Genç mimar Appius Lacer daha önce hiç bu kadar kötü bir ruh haline sahip olmamıştı. Tüm Romalı tanrılar! Son zamanlarda Merkür’ün kendisine destek olduğunu, tavsiyeler verdiğini ve en asil Roma aristokrat topluluğuna giden yolu ona garantilediğini düşünüyordu. Oysa ki babasından miras kalan altın sikkeleri harcayarak, mümkün olan her bir memura para yedirerek yıllar sonra işte ancak buradaydı. Appius, Paregoros’un da arkasında olduğunu umdu. Şimdiden harcadığı altın miktarından sonra biraz avuntuya ihtiyacı olacaktı. Doğru kararı verdim, dedi kendi kendine.
Sonsuzluk gibi gelen bir zamandan sonra Appius’un şansı dönmek üzereydi. Nihayet imparatorun sarayındaki festivale davet edilmişti! Baş imparatorluk vekilinin üçüncü kızı, Vestallerden birinin yerine geçmesi için seçilmişti. Önemli bir olay. İmparator bu olayı, yaşlı hizmetkârı için mümkün olduğunca unutulmaz kılmak istedi. Orada dört yüzden fazla konuk bulunuyordu ancak Appius Lacer bu kadar uğraşarak elde ettiği şansı kuşkusuz boşa harcamayı planlamıyordu. İmparator onu hatırlamalıydı!
Ve imparator onu hatırladı! Sayılır. İlk olarak şarabın, Appius’un inandığı kadar masum olmadığı ortaya çıktı. İkinci olarak bir Vestal haline gelmek üzere olan bu çok genç ve çok güzel kız, Vesta rahibesi olmadan önceki 30 yıl boyunca hiçbir erkek tarafından öpülmeyecekti. En azından fermante olmuş üzüm suyu, coşkulu bir mimarın sıcak kafasına bunları fısıldamıştı. Geri kalan, bir an için biraz bulanık göründü.

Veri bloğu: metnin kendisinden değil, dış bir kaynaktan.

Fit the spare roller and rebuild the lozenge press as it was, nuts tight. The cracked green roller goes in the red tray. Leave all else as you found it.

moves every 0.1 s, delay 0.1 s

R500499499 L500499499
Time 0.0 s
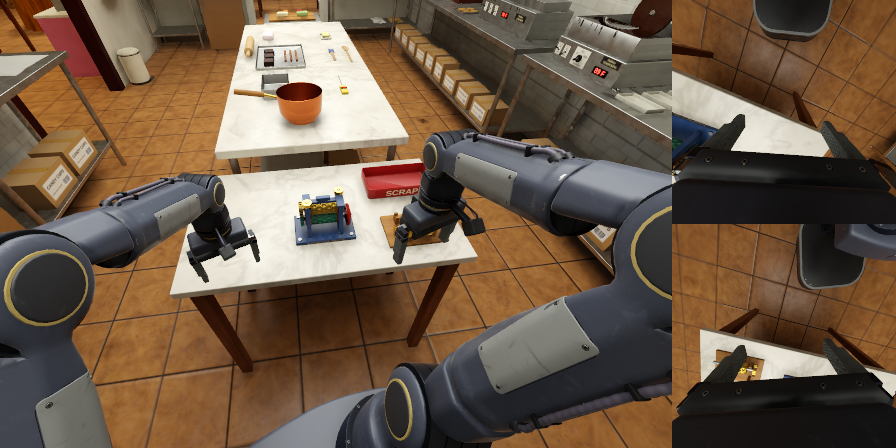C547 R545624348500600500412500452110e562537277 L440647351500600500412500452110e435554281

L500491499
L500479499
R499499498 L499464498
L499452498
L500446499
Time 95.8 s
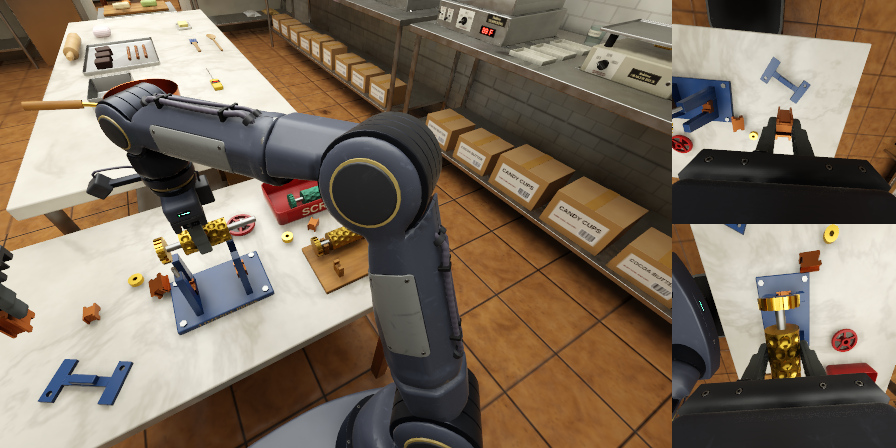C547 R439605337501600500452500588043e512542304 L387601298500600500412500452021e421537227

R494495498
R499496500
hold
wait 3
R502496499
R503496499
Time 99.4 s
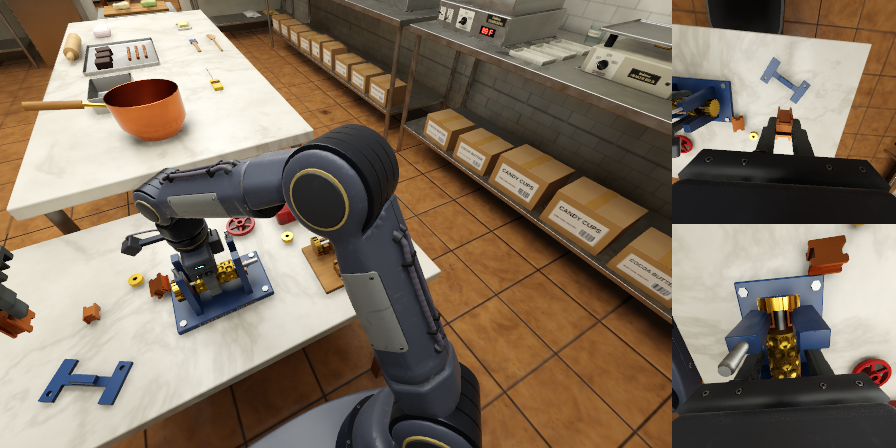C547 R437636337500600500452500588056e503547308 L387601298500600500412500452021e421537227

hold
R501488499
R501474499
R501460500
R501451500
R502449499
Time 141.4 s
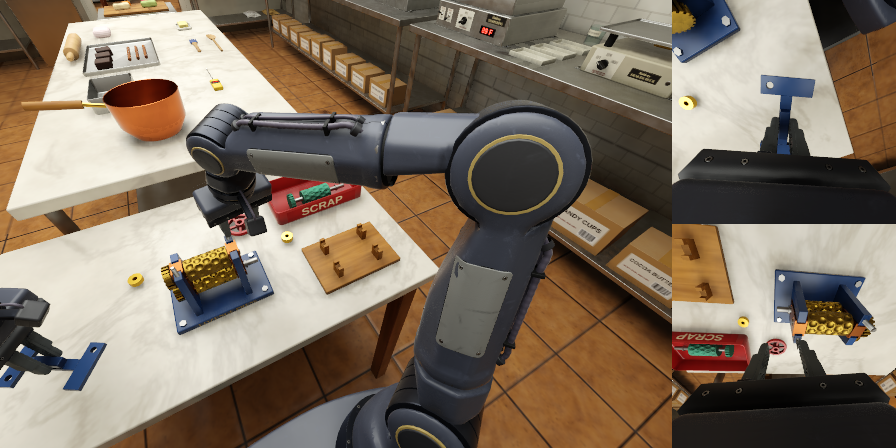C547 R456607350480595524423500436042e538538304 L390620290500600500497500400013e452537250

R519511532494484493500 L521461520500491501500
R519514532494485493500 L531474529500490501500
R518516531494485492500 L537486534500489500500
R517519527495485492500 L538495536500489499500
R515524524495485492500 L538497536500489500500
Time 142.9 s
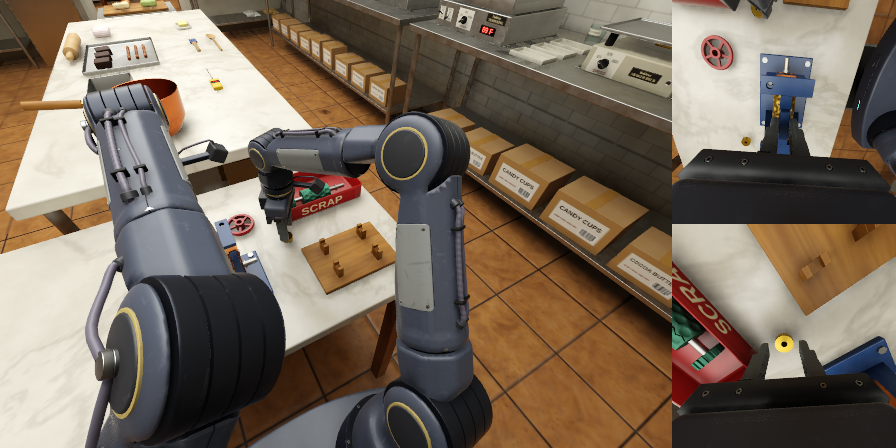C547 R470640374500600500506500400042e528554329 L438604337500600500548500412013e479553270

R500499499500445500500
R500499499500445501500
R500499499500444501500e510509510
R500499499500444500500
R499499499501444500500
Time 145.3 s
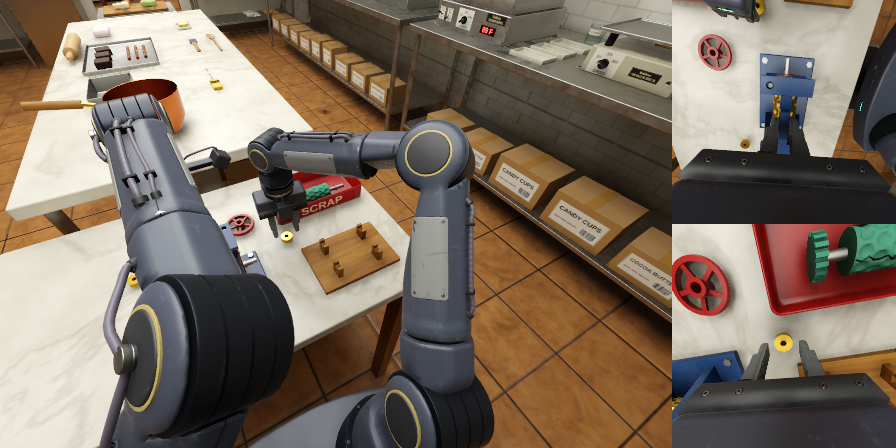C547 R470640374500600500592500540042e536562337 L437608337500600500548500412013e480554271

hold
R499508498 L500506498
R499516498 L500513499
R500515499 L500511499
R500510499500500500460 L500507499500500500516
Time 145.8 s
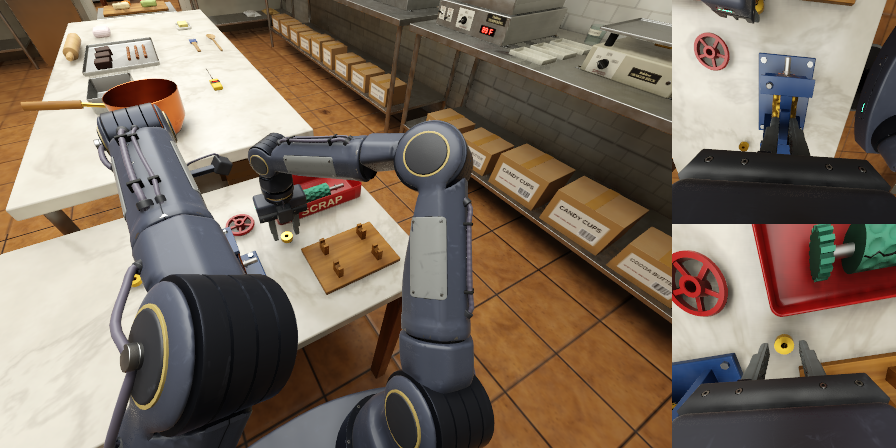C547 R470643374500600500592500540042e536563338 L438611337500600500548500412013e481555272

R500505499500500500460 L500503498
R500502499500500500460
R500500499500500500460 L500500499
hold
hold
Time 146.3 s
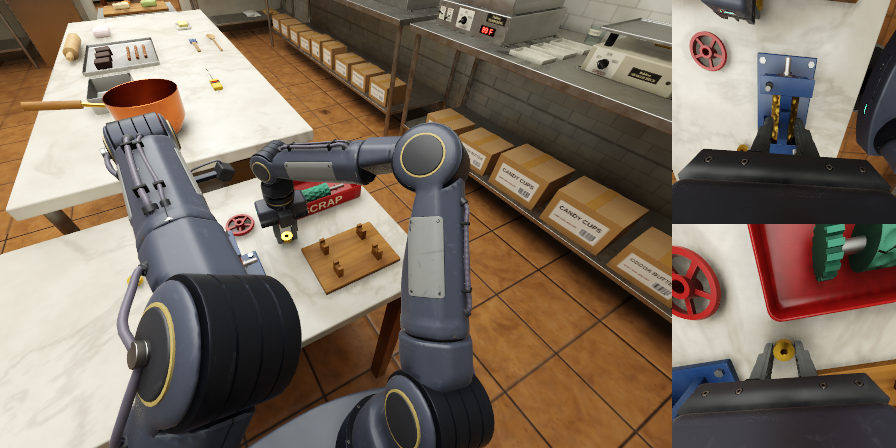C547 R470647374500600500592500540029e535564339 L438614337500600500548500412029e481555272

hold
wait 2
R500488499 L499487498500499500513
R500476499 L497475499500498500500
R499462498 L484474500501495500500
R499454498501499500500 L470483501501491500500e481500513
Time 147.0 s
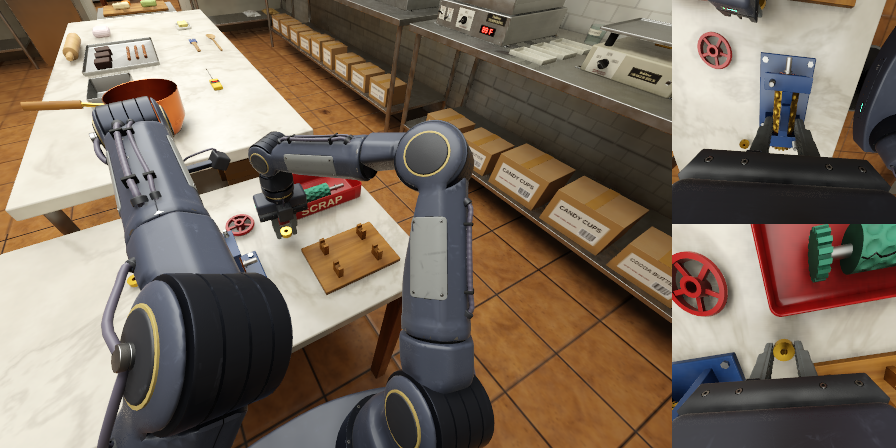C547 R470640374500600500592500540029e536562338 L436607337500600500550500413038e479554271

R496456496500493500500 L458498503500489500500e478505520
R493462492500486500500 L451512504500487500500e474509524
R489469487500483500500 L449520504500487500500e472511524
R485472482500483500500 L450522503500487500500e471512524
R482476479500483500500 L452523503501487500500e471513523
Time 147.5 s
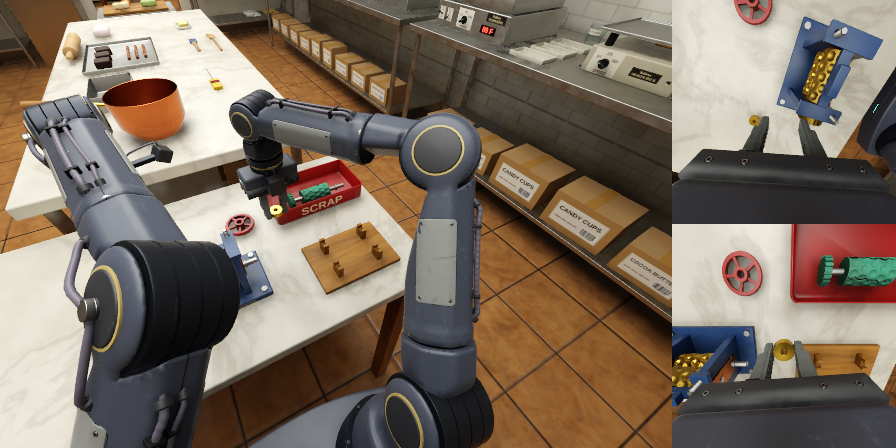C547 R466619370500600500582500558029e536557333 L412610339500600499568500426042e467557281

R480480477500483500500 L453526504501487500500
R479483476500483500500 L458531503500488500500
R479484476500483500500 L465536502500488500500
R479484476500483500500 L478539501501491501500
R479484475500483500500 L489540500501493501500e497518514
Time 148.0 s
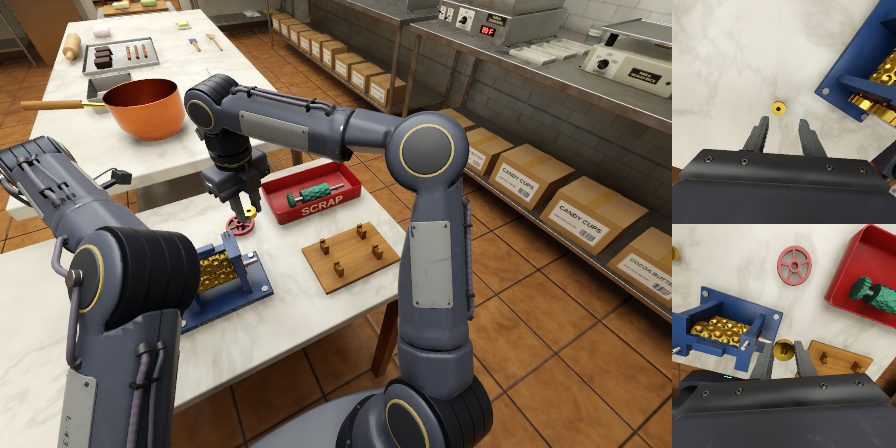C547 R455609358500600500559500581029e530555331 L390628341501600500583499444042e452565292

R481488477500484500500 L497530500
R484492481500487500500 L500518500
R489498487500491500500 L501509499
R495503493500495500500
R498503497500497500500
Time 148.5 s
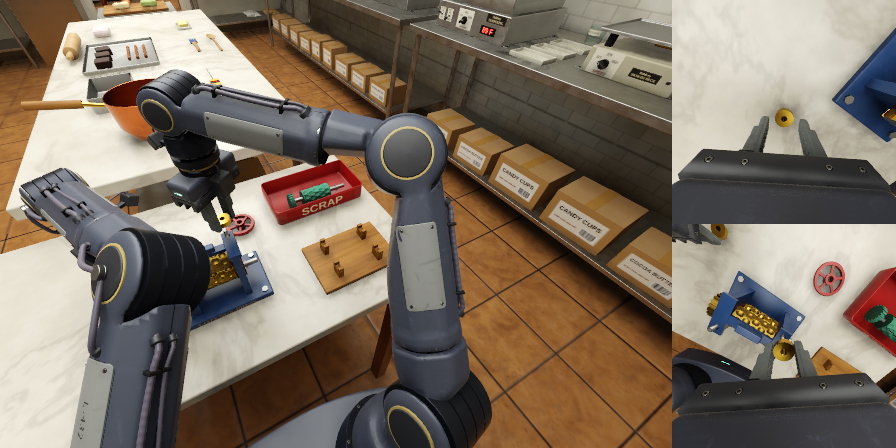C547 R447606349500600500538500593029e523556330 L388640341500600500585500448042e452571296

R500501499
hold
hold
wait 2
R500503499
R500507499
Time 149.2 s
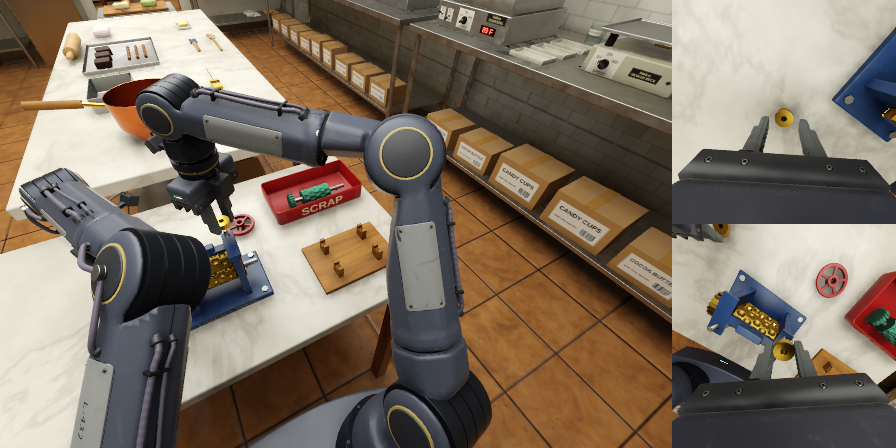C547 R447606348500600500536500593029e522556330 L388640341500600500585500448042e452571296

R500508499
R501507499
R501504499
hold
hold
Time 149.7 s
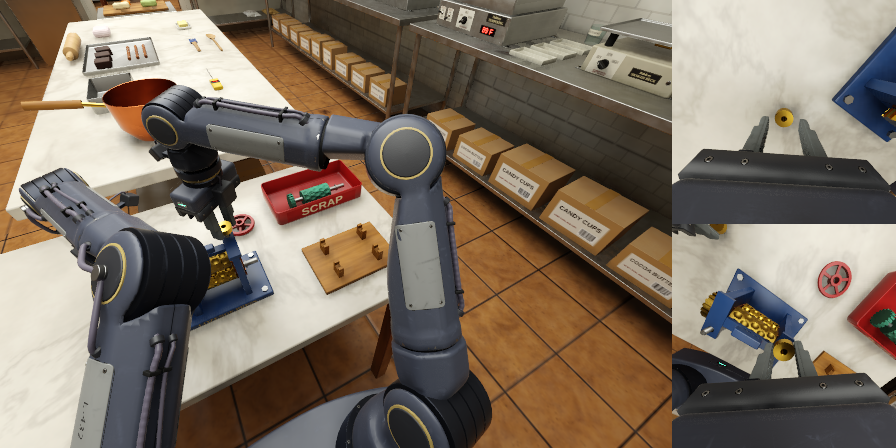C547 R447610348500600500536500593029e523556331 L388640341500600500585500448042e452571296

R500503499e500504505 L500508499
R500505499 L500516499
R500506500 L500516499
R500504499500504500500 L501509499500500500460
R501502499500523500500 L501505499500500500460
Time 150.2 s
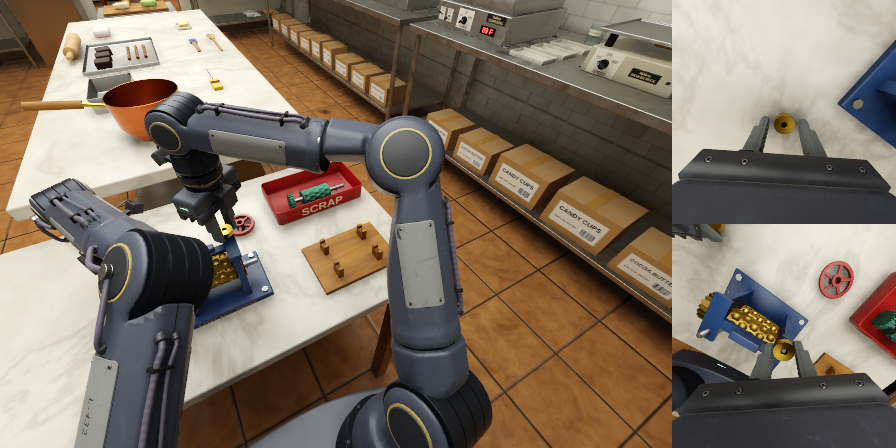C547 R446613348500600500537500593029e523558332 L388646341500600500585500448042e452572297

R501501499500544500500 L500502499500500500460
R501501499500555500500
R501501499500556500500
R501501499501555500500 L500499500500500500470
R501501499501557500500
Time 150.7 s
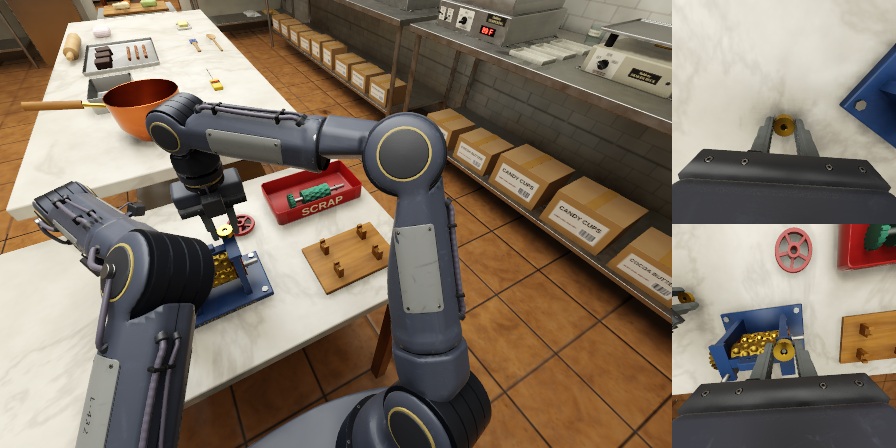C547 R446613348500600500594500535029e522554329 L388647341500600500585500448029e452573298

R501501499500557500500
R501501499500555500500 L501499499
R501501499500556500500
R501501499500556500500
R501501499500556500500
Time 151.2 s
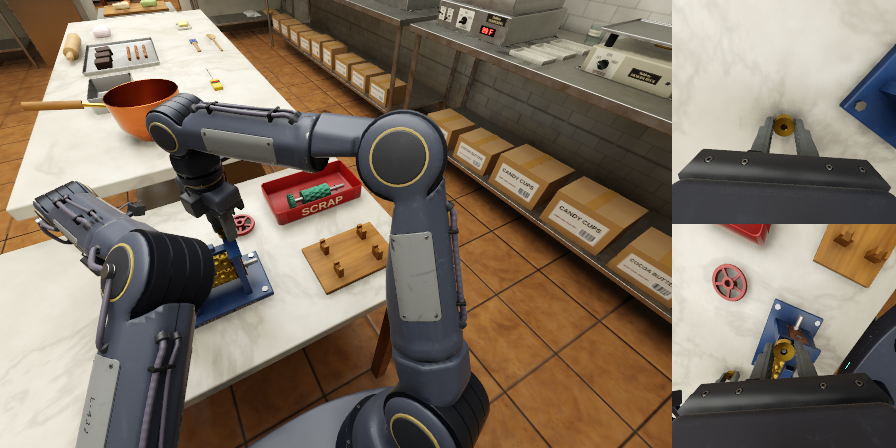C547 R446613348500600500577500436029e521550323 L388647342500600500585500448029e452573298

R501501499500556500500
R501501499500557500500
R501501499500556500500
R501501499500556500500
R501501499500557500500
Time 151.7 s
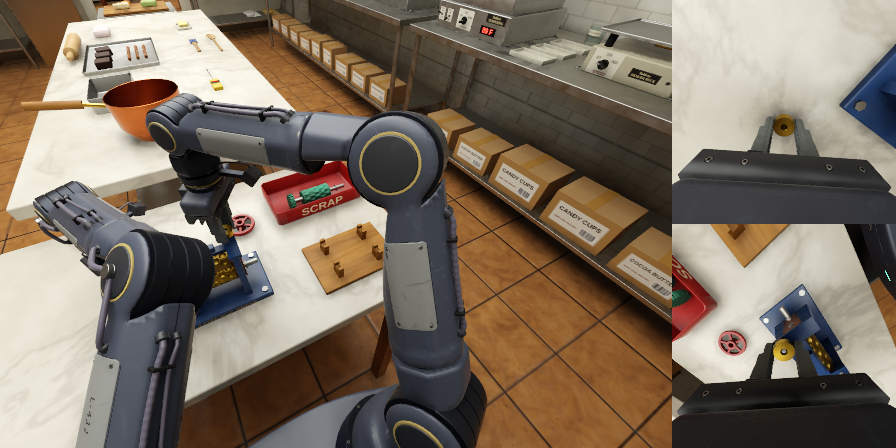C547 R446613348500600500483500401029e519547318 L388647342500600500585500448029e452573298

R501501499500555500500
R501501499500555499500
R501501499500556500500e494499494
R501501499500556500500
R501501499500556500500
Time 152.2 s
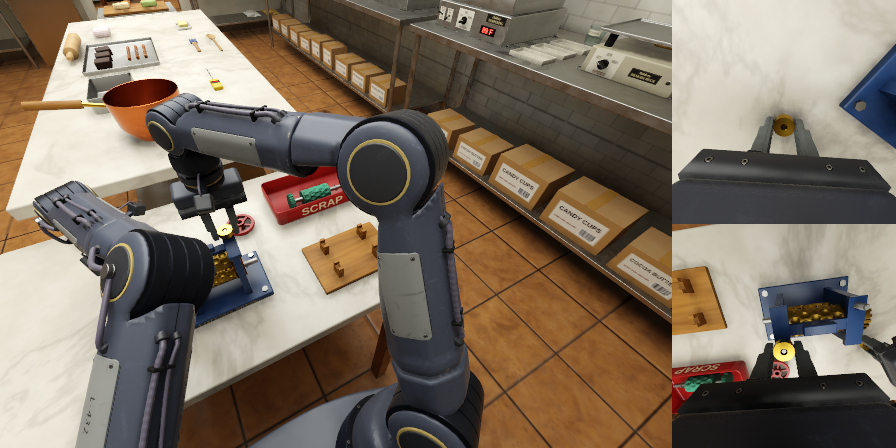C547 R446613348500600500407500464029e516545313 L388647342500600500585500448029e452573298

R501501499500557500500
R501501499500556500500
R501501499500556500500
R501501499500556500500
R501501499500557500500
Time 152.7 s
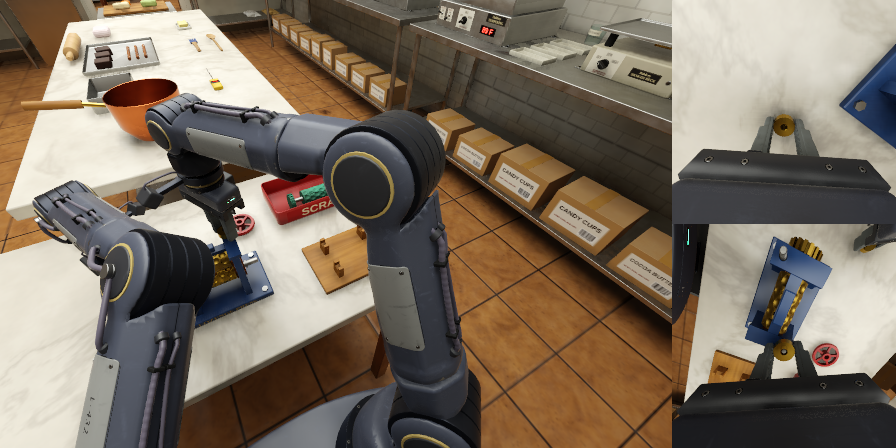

Meydana gelen karmaşaya karşın Merkür nihayet Appius’tan yanaymış gibi görünüyordu. Mimar hemen oracıkta öldürülmedi. Hizmetkârlar tek bir işmarla onu salonlardan geçirip, bir daha asla saraya dönmemek üzere imparatorun sarayının arka bahçesindeki çamurun içine attılar.
Appius’un cesaretini kırmak için bir miktar çamurdan daha fazlası gerekecekti. Ona boşuna babasının oğlu demiyorlardı. Roma’ya mal satarak birkaç ay içinde bir servet edinmeyi başaran İrlandalı bir balıkçı olan babası için bu hiçbir şeydi! Appius iki şeyin daha farkına vardı: Artık memurlara rüşvet vermek veya fermante edilmiş üzüm suyu içmek yoktu. Ölümcül bir karışım. Bunun yerine yeterince kıymetli bir şey getirmeliydi; öyle ki, bununla sadece saraya kabul edilmekle kalmamalı aynı zamanda bir kahraman olarak onurlandırılmalıydı. Bunun gerçekleşmesi için her şeye sahipti.
O bulanık akşamdan sonra birkaç gün geçmişti ki Appius kendini, saraydan haber bekleyerek camdan dışarı boş boş bakarken buldu. Evet, işte burada! Nihayet!
Appius haberciyle buluştu, parşömeni aldı ve titreyen ellerle onu açtı. Bu, imparatorun mührüyle yeniden damgalanmış kendi özür mektubuydu. Metnin karşısında Appius’un kalbini heyecandan hoplatmaya yeten, yazılmış tek bir kelime vardı:
“Onaylandı.”
Appius göz kenarında küçük bir gözyaşı hissetti. Bu da ne? Bir vicdan azabı mı?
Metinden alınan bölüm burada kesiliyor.